Their response and their anger was triggered by excitement I expressed in a paragraph at the end of the piece over the then upcoming inauguration of Biden and Harris and the possibilities of working together to heal our divided country. To them, this felt like gloating. They reprimanded me strongly for my lack of empathy for the pain they and 75 million other Americans are feeling—for being a poor winner. My response to their response was surprise, confusion, fear, and guilt—all arising in a strong swirl that felt like a punch to the gut.

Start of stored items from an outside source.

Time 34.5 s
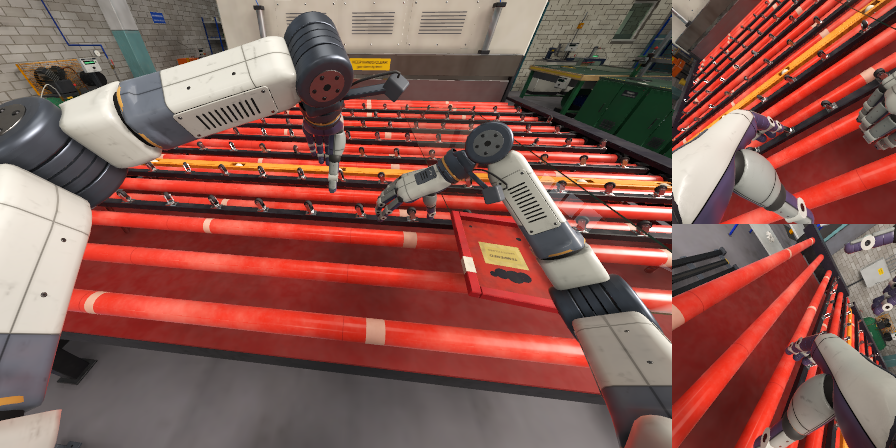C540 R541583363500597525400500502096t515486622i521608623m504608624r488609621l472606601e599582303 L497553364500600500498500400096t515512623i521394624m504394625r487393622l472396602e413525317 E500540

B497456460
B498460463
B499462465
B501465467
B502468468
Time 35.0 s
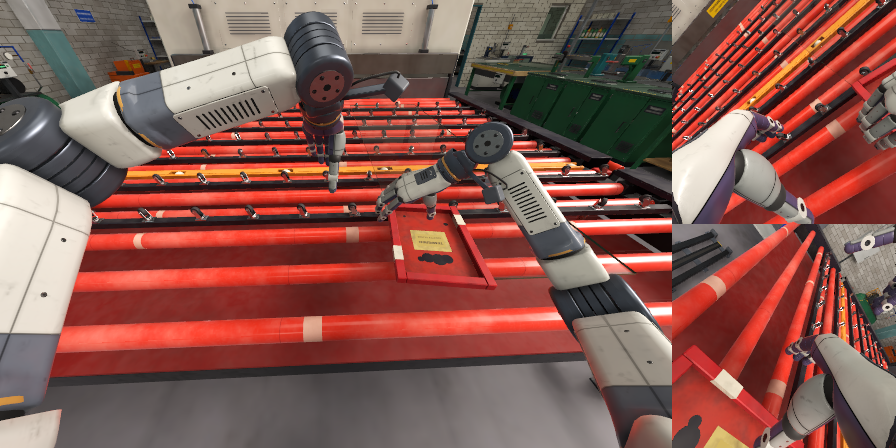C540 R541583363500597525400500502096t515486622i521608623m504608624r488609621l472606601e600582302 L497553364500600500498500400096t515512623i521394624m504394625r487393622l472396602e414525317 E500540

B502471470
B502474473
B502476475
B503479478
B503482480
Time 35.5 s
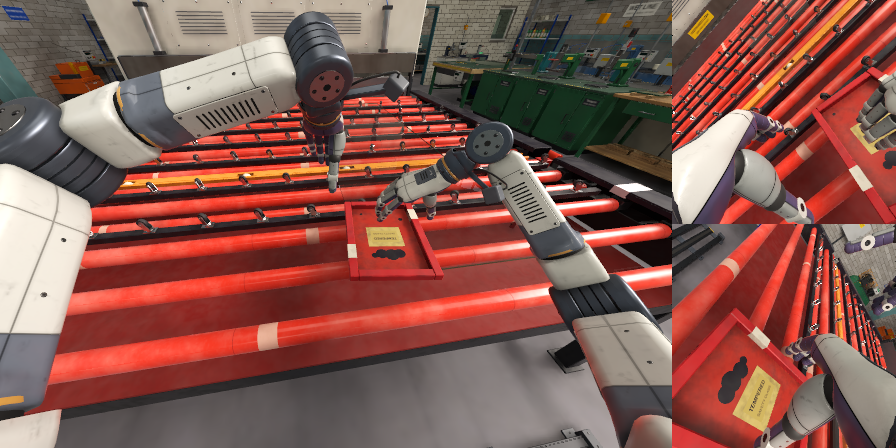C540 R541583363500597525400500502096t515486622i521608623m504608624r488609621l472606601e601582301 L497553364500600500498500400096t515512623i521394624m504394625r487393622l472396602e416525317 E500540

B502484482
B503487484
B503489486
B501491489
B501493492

I’m just beginning a thirty-part virtual program designed to build skills for activists who want to have conversations that can lead to a reduction of racism in the U.S. The program seems to have several names: The RACE Boot Camp Method or Equipping Anti-Racism Allies: The Unitarian Universalist Edition or ACT (Ally Conversation Toolkit) Their stated goal is:
to significantly reduce the percentage of white Americans who think that racism against white people is just as important a social problem as racism against people of color—55% in 2017. The goal of the initiative is to catalyze a cultural shift so that this figure is reduced to 45% by 2025.
They go on to explain:
The RACE Method Boot Camp is based on the finding that conversational approaches using respectful dialogue, empathy, and story telling are more effective in influencing people compared with conversational styles that emphasize factual information, debate, combat, and shaming people.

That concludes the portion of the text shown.